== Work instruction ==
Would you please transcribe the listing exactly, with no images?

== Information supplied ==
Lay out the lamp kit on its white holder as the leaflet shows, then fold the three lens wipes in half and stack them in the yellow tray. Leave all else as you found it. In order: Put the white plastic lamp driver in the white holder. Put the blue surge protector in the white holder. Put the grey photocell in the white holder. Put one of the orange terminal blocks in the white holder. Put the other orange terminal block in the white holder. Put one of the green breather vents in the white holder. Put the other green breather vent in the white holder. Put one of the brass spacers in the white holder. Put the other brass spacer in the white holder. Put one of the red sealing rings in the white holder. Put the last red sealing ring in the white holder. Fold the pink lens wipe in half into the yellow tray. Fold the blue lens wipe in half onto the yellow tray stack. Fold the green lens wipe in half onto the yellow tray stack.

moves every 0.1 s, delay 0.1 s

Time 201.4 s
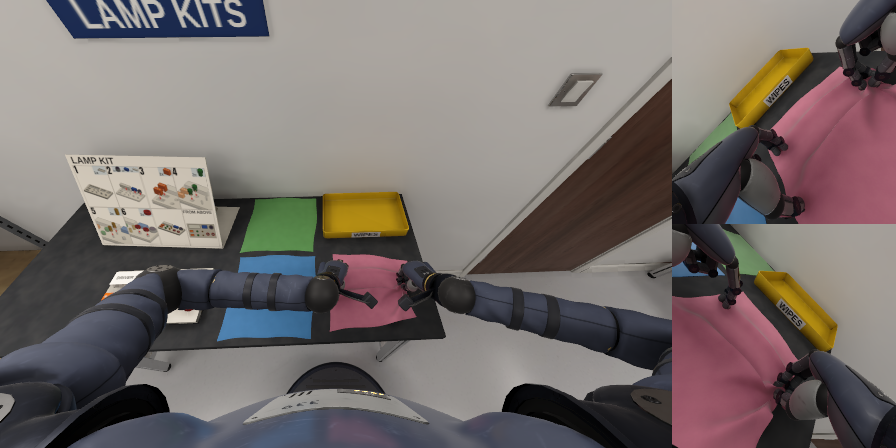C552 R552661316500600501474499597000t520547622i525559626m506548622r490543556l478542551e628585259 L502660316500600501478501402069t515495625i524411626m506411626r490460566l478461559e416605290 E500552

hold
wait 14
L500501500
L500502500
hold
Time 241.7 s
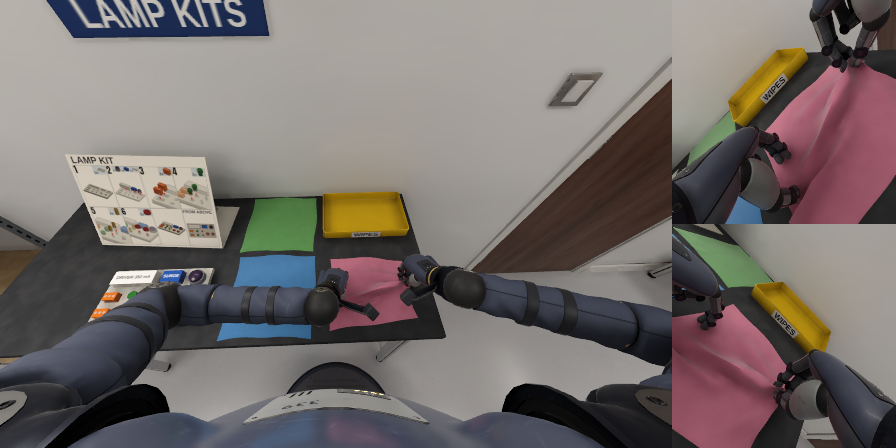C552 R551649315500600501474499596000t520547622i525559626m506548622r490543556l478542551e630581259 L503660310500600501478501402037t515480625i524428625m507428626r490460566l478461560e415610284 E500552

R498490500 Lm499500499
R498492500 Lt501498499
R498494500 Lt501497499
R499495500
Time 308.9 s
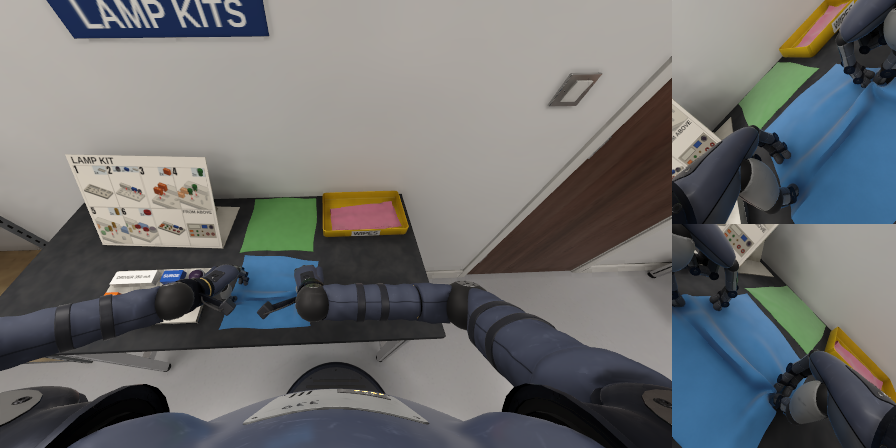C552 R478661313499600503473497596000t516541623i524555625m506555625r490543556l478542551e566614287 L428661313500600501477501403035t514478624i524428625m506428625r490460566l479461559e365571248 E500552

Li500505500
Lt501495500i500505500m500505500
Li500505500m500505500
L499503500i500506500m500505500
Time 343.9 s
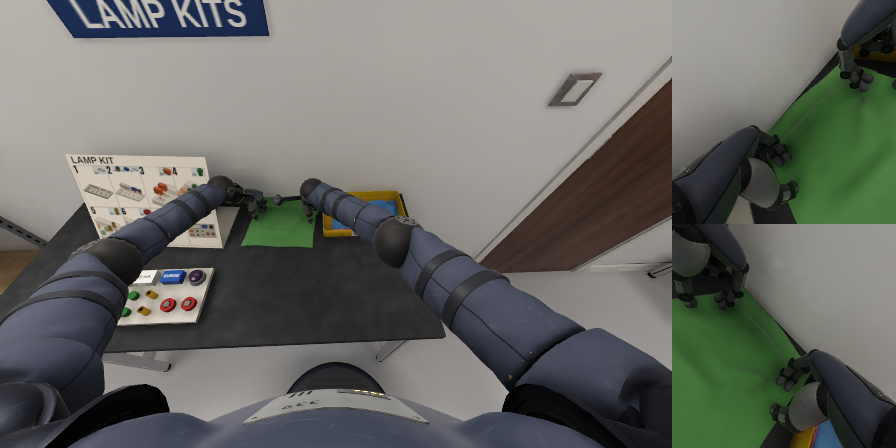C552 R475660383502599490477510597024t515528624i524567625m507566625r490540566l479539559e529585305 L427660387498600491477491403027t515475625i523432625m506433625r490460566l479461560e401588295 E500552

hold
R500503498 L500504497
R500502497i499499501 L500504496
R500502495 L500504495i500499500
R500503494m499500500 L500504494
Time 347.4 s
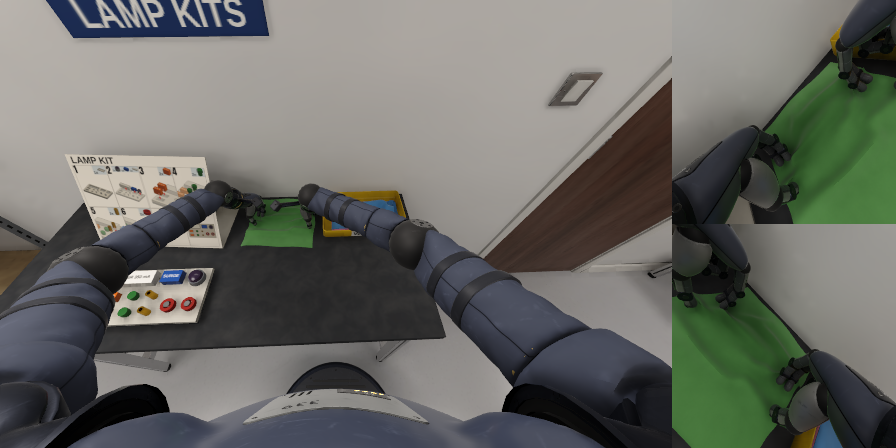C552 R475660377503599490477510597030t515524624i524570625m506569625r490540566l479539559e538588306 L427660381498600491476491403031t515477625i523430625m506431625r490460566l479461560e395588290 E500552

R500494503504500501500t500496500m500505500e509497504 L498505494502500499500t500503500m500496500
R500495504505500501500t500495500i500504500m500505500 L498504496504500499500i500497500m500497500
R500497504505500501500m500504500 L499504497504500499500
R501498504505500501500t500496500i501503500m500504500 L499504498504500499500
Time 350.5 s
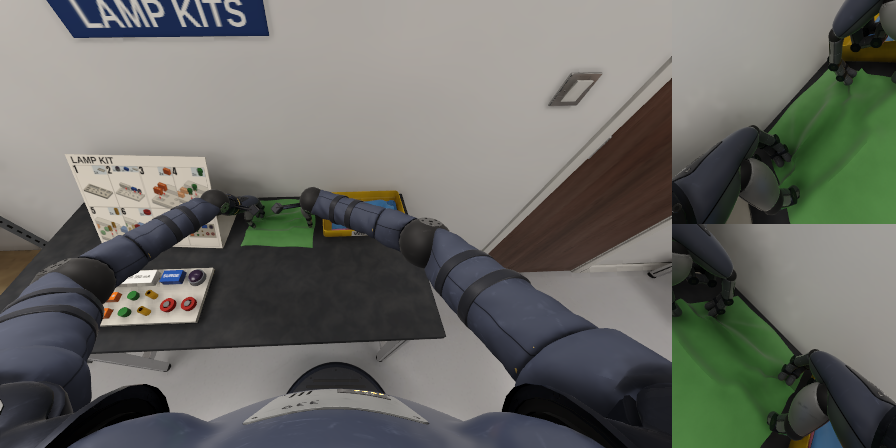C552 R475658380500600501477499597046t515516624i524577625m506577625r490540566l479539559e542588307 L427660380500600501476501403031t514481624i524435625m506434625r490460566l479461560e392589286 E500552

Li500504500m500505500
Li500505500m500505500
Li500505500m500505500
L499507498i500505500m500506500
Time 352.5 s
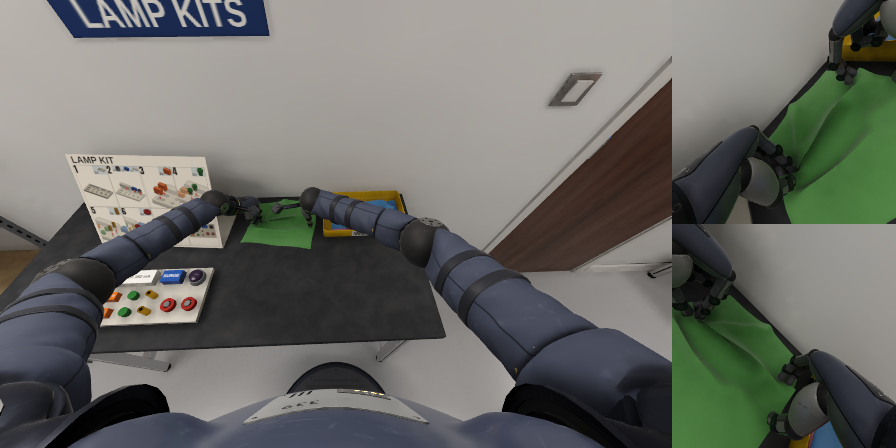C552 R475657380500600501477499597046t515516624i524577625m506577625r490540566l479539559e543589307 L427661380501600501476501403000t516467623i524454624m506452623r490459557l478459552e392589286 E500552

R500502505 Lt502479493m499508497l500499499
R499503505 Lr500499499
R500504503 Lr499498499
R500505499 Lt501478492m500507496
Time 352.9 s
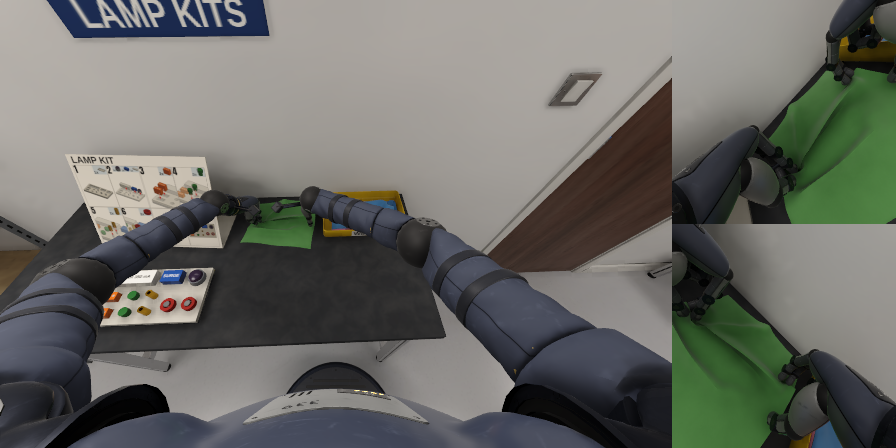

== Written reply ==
Lay out the lamp kit on its white holder as the leaflet shows, then fold the three lens wipes in half and stack them in the yellow tray. Leave all else as you found it. In order: Put the white plastic lamp driver in the white holder. Put the blue surge protector in the white holder. Put the grey photocell in the white holder. Put one of the orange terminal blocks in the white holder. Put the other orange terminal block in the white holder. Put one of the green breather vents in the white holder. Put the other green breather vent in the white holder. Put one of the brass spacers in the white holder. Put the other brass spacer in the white holder. Put one of the red sealing rings in the white holder. Put the last red sealing ring in the white holder. Fold the pink lens wipe in half into the yellow tray. Fold the blue lens wipe in half onto the yellow tray stack. Fold the green lens wipe in half onto the yellow tray stack.

moves every 0.1 s, delay 0.1 s

Time 201.4 s
C552 R552661316500600501474499597000t520547622i525559626m506548622r490543556l478542551e628585259 L502660316500600501478501402069t515495625i524411626m506411626r490460566l478461559e416605290 E500552

hold
wait 14
L500501500
L500502500
hold
Time 241.7 s
C552 R551649315500600501474499596000t520547622i525559626m506548622r490543556l478542551e630581259 L503660310500600501478501402037t515480625i524428625m507428626r490460566l478461560e415610284 E500552

R498490500 Lm499500499
R498492500 Lt501498499
R498494500 Lt501497499
R499495500
Time 308.9 s
C552 R478661313499600503473497596000t516541623i524555625m506555625r490543556l478542551e566614287 L428661313500600501477501403035t514478624i524428625m506428625r490460566l479461559e365571248 E500552

Li500505500
Lt501495500i500505500m500505500
Li500505500m500505500
L499503500i500506500m500505500
Time 343.9 s
C552 R475660383502599490477510597024t515528624i524567625m507566625r490540566l479539559e529585305 L427660387498600491477491403027t515475625i523432625m506433625r490460566l479461560e401588295 E500552

hold
R500503498 L500504497
R500502497i499499501 L500504496
R500502495 L500504495i500499500
R500503494m499500500 L500504494
Time 347.4 s
C552 R475660377503599490477510597030t515524624i524570625m506569625r490540566l479539559e538588306 L427660381498600491476491403031t515477625i523430625m506431625r490460566l479461560e395588290 E500552

R500494503504500501500t500496500m500505500e509497504 L498505494502500499500t500503500m500496500
R500495504505500501500t500495500i500504500m500505500 L498504496504500499500i500497500m500497500
R500497504505500501500m500504500 L499504497504500499500
R501498504505500501500t500496500i501503500m500504500 L499504498504500499500
Time 350.5 s
C552 R475658380500600501477499597046t515516624i524577625m506577625r490540566l479539559e542588307 L427660380500600501476501403031t514481624i524435625m506434625r490460566l479461560e392589286 E500552

Li500504500m500505500
Li500505500m500505500
Li500505500m500505500
L499507498i500505500m500506500
Time 352.5 s
C552 R475657380500600501477499597046t515516624i524577625m506577625r490540566l479539559e543589307 L427661380501600501476501403000t516467623i524454624m506452623r490459557l478459552e392589286 E500552

R500502505 Lt502479493m499508497l500499499
R499503505 Lr500499499
R500504503 Lr499498499
R500505499 Lt501478492m500507496
Time 352.9 s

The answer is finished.